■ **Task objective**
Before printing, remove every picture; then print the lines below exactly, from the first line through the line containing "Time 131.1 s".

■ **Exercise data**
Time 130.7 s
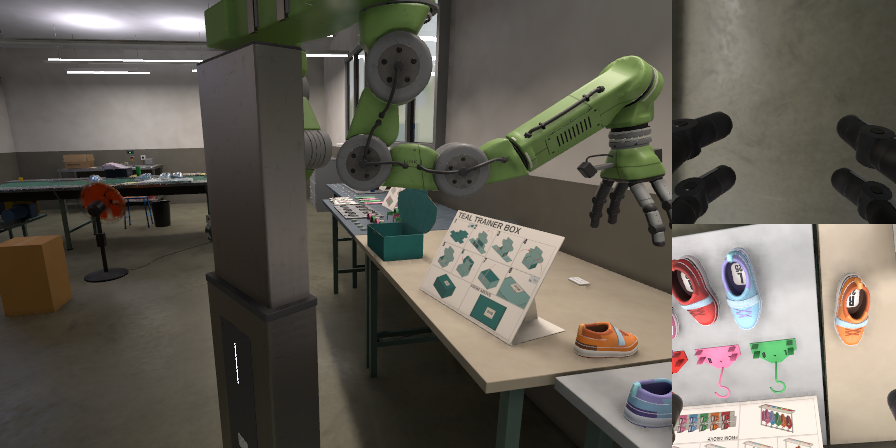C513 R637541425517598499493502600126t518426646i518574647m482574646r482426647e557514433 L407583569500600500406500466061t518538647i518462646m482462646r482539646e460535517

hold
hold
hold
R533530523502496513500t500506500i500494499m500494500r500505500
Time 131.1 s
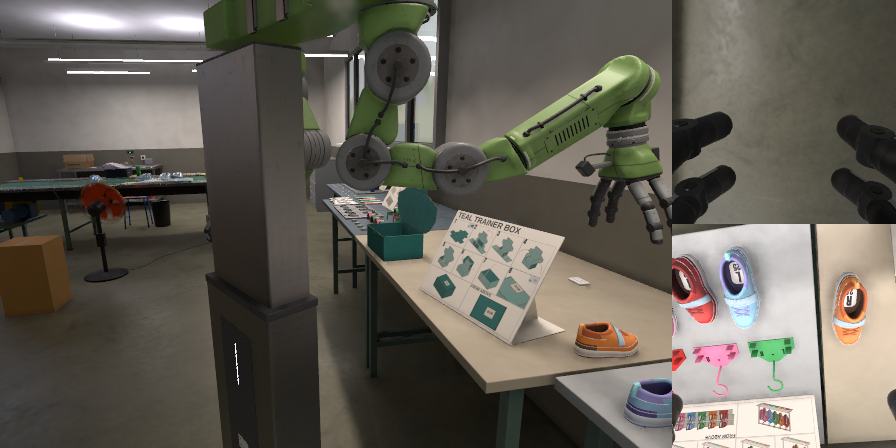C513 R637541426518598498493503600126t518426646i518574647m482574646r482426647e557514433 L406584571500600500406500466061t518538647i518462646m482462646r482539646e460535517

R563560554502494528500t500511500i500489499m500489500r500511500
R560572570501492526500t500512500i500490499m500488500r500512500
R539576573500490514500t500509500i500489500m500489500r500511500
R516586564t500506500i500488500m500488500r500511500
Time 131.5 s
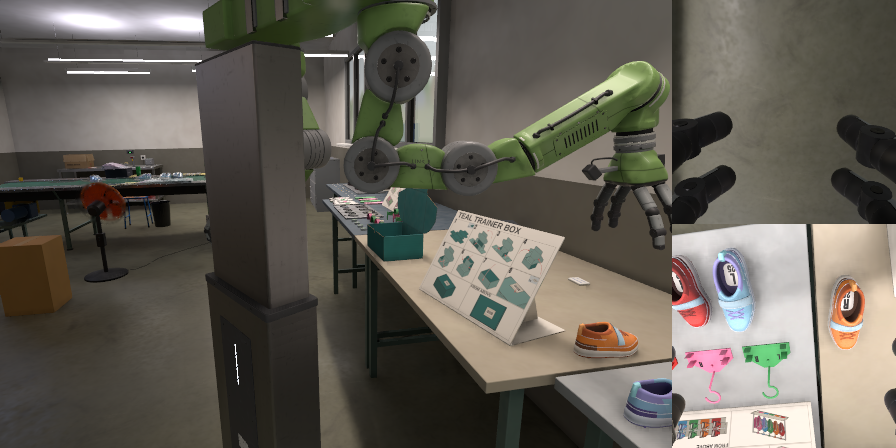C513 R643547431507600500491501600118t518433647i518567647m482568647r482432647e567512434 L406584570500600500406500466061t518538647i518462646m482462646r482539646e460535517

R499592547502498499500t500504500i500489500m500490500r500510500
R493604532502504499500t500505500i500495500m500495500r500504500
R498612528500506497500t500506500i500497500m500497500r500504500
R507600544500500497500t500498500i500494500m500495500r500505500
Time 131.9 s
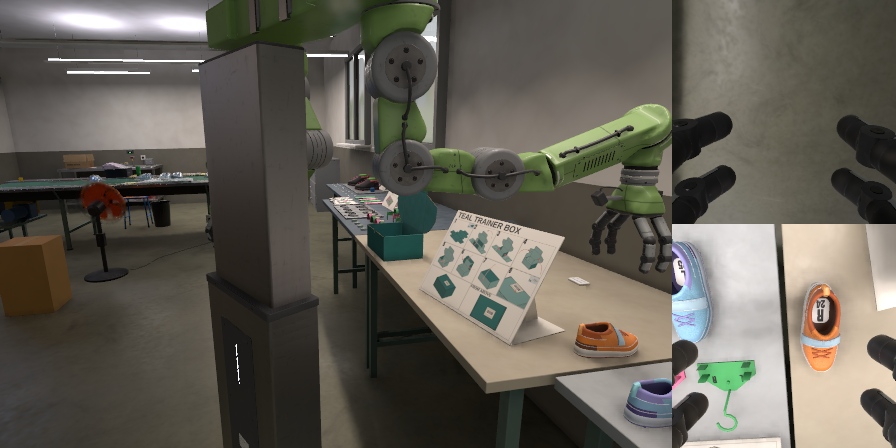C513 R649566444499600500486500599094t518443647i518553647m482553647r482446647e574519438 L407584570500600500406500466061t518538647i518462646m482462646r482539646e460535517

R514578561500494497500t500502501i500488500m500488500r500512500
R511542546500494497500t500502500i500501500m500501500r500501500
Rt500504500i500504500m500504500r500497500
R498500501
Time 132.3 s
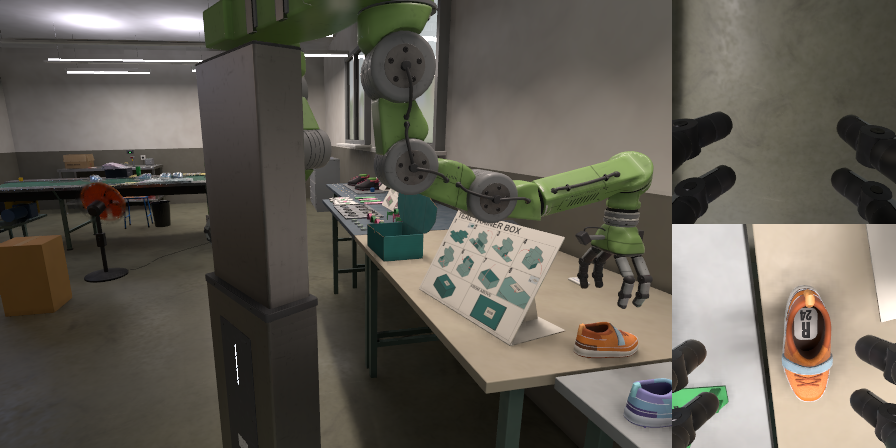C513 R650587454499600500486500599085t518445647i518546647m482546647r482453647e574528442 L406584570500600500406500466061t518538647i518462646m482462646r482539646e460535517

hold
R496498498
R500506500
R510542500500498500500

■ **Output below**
Time 130.7 s
C513 R637541425517598499493502600126t518426646i518574647m482574646r482426647e557514433 L407583569500600500406500466061t518538647i518462646m482462646r482539646e460535517

hold
hold
hold
R533530523502496513500t500506500i500494499m500494500r500505500
Time 131.1 s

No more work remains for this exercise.